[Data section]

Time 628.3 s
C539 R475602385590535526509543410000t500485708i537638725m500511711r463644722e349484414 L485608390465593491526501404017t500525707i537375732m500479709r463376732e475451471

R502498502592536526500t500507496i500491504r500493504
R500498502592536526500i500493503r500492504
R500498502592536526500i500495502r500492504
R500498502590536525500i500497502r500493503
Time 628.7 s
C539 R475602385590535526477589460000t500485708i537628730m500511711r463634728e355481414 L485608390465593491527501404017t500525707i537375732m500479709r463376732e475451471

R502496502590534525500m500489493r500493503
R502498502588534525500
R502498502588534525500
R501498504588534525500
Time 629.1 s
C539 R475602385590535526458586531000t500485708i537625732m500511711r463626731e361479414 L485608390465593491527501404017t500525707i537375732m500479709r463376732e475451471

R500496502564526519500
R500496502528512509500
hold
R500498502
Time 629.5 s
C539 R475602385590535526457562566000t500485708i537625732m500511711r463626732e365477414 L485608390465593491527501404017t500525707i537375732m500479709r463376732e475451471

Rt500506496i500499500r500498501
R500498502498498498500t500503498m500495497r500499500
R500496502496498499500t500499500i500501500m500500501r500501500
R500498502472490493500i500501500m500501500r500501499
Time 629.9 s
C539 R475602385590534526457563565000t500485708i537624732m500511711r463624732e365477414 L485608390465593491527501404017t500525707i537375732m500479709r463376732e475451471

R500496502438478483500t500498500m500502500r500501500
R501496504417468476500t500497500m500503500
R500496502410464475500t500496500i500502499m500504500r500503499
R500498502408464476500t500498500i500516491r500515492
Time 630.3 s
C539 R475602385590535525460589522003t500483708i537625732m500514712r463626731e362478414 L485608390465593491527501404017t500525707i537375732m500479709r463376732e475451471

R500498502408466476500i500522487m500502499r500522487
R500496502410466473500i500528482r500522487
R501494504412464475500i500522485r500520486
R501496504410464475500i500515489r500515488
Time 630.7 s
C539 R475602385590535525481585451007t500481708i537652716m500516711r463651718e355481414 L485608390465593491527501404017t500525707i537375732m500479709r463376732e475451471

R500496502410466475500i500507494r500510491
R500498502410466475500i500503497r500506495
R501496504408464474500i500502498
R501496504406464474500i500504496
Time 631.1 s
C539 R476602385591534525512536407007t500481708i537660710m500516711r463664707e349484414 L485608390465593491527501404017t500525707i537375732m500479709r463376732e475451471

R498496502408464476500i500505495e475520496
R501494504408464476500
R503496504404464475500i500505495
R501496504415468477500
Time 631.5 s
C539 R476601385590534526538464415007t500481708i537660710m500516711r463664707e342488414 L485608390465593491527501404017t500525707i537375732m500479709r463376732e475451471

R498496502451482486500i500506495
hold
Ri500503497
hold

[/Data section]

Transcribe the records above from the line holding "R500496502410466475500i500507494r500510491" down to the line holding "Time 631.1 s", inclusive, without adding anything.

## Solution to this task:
R500496502410466475500i500507494r500510491
R500498502410466475500i500503497r500506495
R501496504408464474500i500502498
R501496504406464474500i500504496
Time 631.1 s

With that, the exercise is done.